Definición de cardenal

El vocablo latino cardinālis, que puede traducirse como “fundamental”, llegó a nuestro idioma como cardenal. El concepto alude a los eclesiásticos que componen el cónclave que elige al papa.

El propio papa es el responsable de otorgar el título de cardenal a los prelados. Los cardenales integran una institución conocida como Colegio Cardenalicio, que suele aconsejar al líder católico. Hay cardenales que además dirigen organismos de la Iglesia católica y diócesis.

El Código de Derecho Canónico indica que los cardenales pueden pertenecer a tres órdenes: diaconal (los cardenales diáconos), presbiteral (los cardenales presbíteros) o episcopal (los cardenales obispos). Jorge Bergoglio, antes de convertirse en el papa Francisco, fue cardenal presbítero, designado por Juan Pablo II. El papa Francisco, a su vez, eligió a Mario Aurelio Poli como su sucesor, nombrándolo cardenal presbítero con el titulus de San Roberto Belarmino.

Si bien los cardenales son los encargados de elegir al papa, en el pasado esto no era así. En un principio, de esto se encargaban los miembros de la Iglesia de Roma.
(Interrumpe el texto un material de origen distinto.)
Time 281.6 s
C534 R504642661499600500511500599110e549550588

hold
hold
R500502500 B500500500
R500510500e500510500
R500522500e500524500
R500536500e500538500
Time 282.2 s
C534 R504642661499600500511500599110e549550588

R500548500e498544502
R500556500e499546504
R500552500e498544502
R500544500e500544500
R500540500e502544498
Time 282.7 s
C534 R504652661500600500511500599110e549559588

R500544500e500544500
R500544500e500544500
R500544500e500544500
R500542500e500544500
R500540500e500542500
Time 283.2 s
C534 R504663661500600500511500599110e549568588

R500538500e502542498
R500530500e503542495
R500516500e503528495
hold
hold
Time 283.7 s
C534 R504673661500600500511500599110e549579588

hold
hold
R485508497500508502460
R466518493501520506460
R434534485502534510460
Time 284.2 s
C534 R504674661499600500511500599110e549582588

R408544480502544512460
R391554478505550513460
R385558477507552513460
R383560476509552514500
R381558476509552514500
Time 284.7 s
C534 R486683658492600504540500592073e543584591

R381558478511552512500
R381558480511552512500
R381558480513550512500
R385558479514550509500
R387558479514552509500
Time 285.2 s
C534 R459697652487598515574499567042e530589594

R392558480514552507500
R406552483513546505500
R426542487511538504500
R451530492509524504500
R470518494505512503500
El procedimiento atravesó varios cambios a lo largo de la Edad Media, hasta el punto en el cual solamente un grupo de clérigos de la diócesis romana, los cardenales, se convirtieron en los únicos con el derecho a determinar quién sería el sucesor de San Pedro apóstol.

Con la constitución apostólica In nomine Domini, la cual promulgó el papa Nicolás II en el año 1059, la potestad se vio limitada a los cardenales romanos que, a su vez, fuesen obispos. Más de un siglo después, el papa Alejandro III concedió este derecho a todos los demás cardenales. En el año 1274, el papa Gregorio X (quien fue nombrado beato) determinó que para elegir al papa era necesario contar con dos tercios de los votos que emitiesen los cardenales presentes. Esta constitución se llama Ubi periculum y, así como la primera, continúa vigente.
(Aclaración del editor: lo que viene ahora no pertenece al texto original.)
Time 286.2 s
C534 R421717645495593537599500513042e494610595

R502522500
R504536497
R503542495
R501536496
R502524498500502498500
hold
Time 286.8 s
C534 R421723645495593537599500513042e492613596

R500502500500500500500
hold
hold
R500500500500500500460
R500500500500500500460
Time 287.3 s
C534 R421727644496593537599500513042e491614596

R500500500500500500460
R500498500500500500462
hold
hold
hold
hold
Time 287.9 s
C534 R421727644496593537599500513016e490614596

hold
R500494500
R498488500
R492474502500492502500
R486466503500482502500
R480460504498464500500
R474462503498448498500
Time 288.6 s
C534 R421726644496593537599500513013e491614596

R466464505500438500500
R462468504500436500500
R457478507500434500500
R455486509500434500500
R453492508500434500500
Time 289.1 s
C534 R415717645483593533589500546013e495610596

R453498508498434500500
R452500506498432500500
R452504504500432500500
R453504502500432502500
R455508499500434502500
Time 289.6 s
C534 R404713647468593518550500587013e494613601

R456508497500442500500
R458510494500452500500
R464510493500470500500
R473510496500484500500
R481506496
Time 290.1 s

La vestimenta que caracteriza al cardenal es igual desde mediados del siglo XV, de un color púrpura escarlata que ha dado lugar al apodo de purpurados. El hábito coral, por su parte, está formado por una sotana, un capelo cardenalicio y una birreta, las tres partes de color rojo, y un anillo que simboliza su matrimonio con la Iglesia.

Cardenal, por otra parte, es el nombre que reciben varios pájaros originarios del continente americano. En el género Cardinalis, compuesto por tres especies, podemos encontrar animales de entre doce y veinte centímetros de longitud, de color rojizo y con penacho. Por lo general presentan plumas negras en torno al pico. El canto de los cardenales es muy apreciado por la mayoría de las personas.
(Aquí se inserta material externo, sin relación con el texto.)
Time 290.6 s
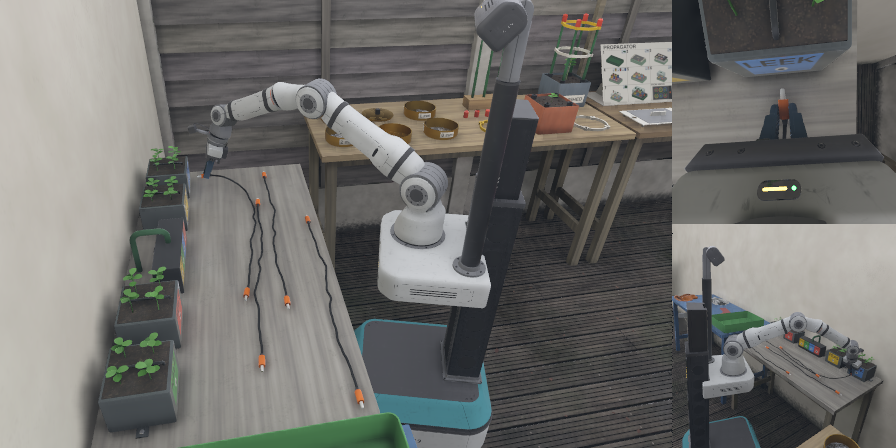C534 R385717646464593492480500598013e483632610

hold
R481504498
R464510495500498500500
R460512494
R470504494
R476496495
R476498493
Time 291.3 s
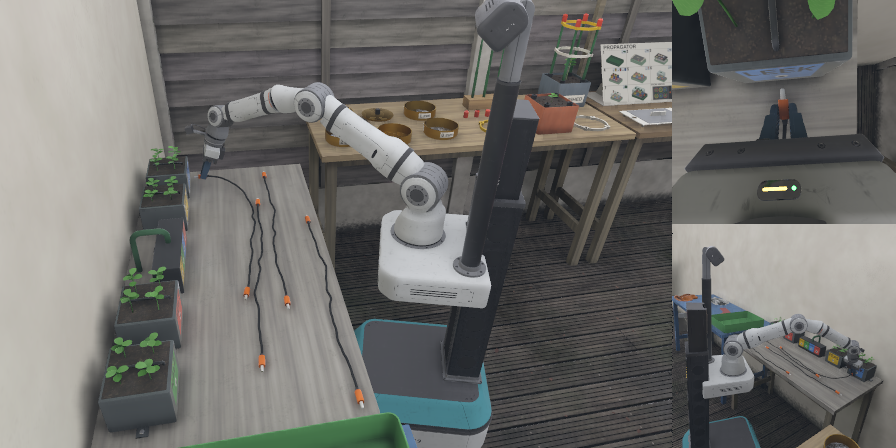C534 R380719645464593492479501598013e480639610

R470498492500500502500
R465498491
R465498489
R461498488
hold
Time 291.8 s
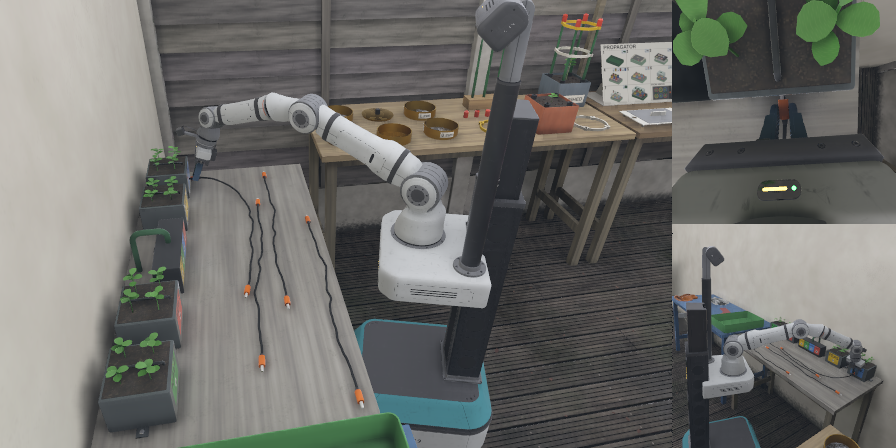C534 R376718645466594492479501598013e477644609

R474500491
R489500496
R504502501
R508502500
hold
También se llama cardenal a la mancha que aparece en la piel a partir de la acumulación de sangre. Dicha acumulación se debe a hemorragias internas que se producen a causa de un golpe.

La planta denominada Pelargonium hortorum se conoce por varios nombres, como ser geranio común, malvón, geranio de jardín o cardenal. Por lo general se usa en jardinería para elaborar decoraciones naturales. Es originaria de América del Norte, crece como arbusto y pertenece a la familia de las geraniáceas.

El tallo del cardenal es pubescente, erguido, suculento, está muy ramificado y en la base de sus hojas tiene estípulas. Su altura oscila entre los 30 y los 60 centímetros, sus hojas son simples, con anchos pétalos y bordes muy sinuosos o dentados. Sus flores son hermafroditas, de color rojo, y no miden más de 3 centímetros de diámetro. Su multiplicación tiene lugar por estolones (brotes laterales que surgen en la base del tallo en dirección paralela al suelo).

Por último, Cardenal es un apellido bastante usual en países de habla hispana. El escritor y sacerdote Ernesto Cardenal, la cantautora Katia Cardenal y el periodista Juan Pablo Cardenal son personalidades que comparten este apellido.